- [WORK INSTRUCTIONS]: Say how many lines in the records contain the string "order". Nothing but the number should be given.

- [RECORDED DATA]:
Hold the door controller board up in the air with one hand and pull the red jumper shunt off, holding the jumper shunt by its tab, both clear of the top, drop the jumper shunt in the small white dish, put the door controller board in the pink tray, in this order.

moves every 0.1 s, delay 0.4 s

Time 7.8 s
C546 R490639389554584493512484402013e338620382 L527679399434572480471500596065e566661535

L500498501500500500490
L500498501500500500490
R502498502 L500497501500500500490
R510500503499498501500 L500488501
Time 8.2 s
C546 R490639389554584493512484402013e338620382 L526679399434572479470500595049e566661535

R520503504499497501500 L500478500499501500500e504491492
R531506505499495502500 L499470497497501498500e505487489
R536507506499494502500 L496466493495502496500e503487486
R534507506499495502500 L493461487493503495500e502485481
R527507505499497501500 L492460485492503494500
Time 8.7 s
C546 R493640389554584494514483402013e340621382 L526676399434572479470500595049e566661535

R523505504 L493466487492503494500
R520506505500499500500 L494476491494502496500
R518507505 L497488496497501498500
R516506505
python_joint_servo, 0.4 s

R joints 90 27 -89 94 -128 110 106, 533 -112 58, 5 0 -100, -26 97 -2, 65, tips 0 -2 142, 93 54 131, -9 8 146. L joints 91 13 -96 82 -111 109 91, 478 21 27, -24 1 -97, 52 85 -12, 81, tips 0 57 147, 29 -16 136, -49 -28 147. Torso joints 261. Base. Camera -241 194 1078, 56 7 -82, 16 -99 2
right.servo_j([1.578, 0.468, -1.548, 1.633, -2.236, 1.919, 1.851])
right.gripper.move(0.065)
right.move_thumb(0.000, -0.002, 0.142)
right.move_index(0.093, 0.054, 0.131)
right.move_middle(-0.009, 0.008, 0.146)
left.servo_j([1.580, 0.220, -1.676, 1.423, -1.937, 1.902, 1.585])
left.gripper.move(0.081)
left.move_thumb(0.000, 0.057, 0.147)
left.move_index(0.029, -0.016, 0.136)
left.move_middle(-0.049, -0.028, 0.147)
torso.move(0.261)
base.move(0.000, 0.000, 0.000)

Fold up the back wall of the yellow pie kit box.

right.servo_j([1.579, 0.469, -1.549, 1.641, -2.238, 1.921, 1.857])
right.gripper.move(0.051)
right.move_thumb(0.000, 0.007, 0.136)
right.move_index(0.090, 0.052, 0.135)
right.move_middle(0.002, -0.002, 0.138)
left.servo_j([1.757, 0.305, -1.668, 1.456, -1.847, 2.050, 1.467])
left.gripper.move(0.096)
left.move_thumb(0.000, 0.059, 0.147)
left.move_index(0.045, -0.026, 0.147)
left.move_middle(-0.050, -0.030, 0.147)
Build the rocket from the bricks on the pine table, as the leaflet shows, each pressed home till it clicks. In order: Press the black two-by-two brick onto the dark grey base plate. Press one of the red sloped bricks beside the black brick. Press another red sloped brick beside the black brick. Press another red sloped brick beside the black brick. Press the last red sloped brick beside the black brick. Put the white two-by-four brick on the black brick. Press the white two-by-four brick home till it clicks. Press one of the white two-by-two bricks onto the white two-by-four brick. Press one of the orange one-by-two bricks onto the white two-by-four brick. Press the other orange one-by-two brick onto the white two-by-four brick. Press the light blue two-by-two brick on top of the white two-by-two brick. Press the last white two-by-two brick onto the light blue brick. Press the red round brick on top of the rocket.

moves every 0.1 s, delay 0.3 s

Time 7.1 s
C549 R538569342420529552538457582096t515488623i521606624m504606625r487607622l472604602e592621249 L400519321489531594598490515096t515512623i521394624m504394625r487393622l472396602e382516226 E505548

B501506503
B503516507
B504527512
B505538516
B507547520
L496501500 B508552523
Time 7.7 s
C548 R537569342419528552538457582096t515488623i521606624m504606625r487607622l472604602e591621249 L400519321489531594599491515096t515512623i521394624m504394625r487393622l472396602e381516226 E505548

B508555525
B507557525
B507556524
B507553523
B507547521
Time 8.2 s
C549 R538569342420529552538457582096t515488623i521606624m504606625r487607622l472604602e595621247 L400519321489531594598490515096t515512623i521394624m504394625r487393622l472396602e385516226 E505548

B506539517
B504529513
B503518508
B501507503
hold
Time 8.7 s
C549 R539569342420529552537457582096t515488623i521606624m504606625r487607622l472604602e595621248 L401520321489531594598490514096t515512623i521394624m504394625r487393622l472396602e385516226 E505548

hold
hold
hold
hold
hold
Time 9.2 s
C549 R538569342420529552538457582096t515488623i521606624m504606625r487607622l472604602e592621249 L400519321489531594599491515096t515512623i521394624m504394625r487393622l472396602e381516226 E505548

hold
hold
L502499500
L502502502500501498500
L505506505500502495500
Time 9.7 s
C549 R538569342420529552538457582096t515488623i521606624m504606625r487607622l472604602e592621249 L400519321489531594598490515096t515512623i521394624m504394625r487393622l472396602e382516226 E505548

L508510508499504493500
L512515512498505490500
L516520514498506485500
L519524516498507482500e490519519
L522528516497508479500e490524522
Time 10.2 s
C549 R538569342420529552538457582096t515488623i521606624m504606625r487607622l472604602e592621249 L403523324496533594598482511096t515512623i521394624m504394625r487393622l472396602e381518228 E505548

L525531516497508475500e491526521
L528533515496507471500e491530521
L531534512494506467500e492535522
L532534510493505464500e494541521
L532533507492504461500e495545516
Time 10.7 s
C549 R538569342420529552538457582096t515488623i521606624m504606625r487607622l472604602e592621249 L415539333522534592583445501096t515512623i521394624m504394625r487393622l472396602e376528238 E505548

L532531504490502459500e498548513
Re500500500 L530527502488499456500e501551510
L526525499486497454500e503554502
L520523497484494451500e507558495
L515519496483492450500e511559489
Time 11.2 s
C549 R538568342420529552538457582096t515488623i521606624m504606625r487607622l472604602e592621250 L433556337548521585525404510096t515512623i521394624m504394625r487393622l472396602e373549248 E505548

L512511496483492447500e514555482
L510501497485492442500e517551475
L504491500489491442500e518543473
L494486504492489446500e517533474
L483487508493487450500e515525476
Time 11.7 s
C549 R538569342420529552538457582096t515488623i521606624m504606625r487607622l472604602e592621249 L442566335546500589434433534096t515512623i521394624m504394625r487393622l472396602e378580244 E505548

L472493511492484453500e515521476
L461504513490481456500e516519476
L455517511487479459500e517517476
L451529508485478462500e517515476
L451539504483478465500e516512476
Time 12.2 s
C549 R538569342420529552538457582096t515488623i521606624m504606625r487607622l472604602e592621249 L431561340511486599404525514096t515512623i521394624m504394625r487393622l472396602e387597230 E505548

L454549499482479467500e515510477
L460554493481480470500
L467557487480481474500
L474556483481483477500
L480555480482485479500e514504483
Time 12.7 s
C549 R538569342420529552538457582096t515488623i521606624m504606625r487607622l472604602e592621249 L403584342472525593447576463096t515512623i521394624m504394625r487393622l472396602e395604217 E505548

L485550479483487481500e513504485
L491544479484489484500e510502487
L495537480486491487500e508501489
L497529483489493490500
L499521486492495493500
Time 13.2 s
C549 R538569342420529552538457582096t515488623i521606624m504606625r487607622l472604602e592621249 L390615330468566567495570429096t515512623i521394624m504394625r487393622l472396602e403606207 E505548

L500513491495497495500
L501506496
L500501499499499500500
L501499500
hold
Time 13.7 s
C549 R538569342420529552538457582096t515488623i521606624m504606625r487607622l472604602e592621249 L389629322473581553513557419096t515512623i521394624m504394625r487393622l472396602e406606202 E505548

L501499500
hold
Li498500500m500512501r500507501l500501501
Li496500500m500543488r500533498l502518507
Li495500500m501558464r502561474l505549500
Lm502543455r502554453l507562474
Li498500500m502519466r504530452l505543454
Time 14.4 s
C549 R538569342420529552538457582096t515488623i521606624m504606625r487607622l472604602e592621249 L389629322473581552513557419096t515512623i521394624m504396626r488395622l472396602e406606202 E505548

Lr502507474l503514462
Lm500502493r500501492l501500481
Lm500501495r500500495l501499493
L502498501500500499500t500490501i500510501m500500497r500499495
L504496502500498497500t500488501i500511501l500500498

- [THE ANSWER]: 2